El voto
Por Daniel Chernilo. Profesor titular de la Escuela de Gobierno UAI y director del Doctorado en Procesos e Instituciones Políticas
Puesto que las elecciones son por definición el momento culminante de la vida democrática, es esperable que la pregunta por la obligatoriedad del voto reaparezca cada tanto.
De un lado, lo propio de regímenes autoritarios y dictaduras es, justamente, la ausencia de elecciones libres, periódicas, informadas, competitivas y que tengan como resultado la alternancia en el poder. Al mismo tiempo, dado que se asume que la vida en comunidad impone ciertas obligaciones, ir a votar sería una de ellas. Menos onerosa que pagar impuestos, menos peligrosa que ir a la guerra y simbólicamente más importante que ambas, la participación electoral sería el indicador inequívoco de la vitalidad de las instituciones democráticas. Dado todos los beneficios que trae consigo la vida democrática, participar de elecciones libres sería realmente lo mínimo que puede exigirse a quienes aspiran a llamarse verdaderos ciudadanos.
Frente a estos argumentos se han propuesto ideas contrarias que también tienen mérito: incluso si aceptamos que las elecciones son su momento culminante, la democracia no es únicamente un proceso electoral. En sus dimensiones de práctica social (las organizaciones de la sociedad civil), de cultural cívica (la promoción de la tolerancia y la diversidad) o de forma institucional (la resolución pacífica de conflictos), es incorrecto sacralizar el ir a votar como el indicador único o siquiera el más importante de la salud de la democracia. Cuando los partidos se alejan de la ciudadanía, se transforman en grupos preocupados sobre todo por sí mismos, o abusan de las elecciones como mecanismos para resolver sus conflictos, no ir a votar es también una forma de ejercer la democracia electoral. Los ciudadanos tenemos el derecho a decirle a los políticos profesionales que, de vez en cuando, nos dejen en paz. Al mismo tiempo, si la política democrática es el espacio donde desplegamos nuestra libertad, entonces obligarnos a votar es una contradicción en los términos; al obligarnos a votar la democracia se rinde, se resigna, a que en realidad el autoritarismo es más fuerte y ha de imponernos una única forma sobre cómo ejercer esa libertad.

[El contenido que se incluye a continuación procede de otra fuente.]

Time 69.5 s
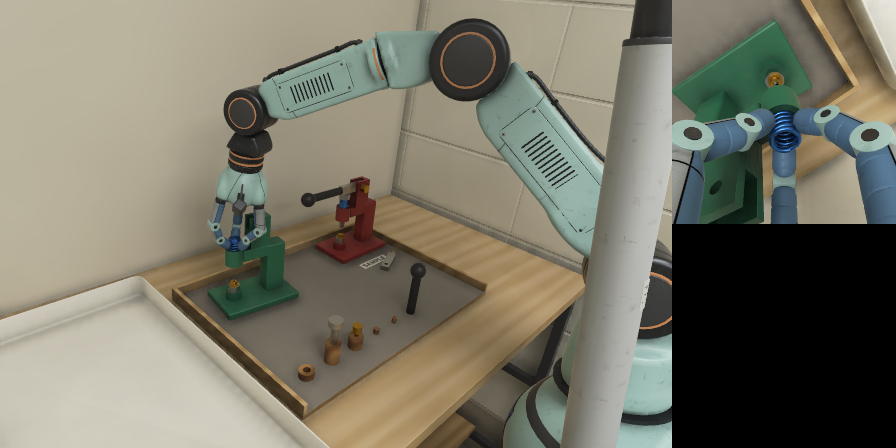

Me parece que queda aun otra opción para abrirse a la idea de reponer el voto obligatorio. En las condiciones actuales, ese argumento se puede hacer desde consideraciones prácticas y no a partir de virtudes cívicas ni menos obligaciones morales. Si se quiere, es una idea donde el voto obligatorio es un mal menor antes que un bien a promover a todo evento o un valor en sí mismo. En mi opinión, el mejor argumento para reponer el voto obligatorio en el Chile de hoy se relaciona con el estallido de octubre de 2019: la desigualdad. Lo que sucede con la bajísima participación electoral no es distinto a lo que sucede en tantas otras de las esferas sociales del país: salud, educación, pensiones, ingreso, acceso a la justicia y áreas verdes. Cuando las desigualdades han devenido sistémicas y se han mantenido por un período tan prolongado, entonces su impacto sobre el conjunto de la sociedad es tan simbólico como material. No se va a votar porque también en la política las instituciones, valores y recursos están distribuidos de manera que perpetúan la desigualdad. La triste necesidad de “obligarnos a ser libres” solo muestra que, con estos niveles de inequidad económica, territorial y sociocultural, nuestra democracia aun necesita de muletas para mantenerse de pie.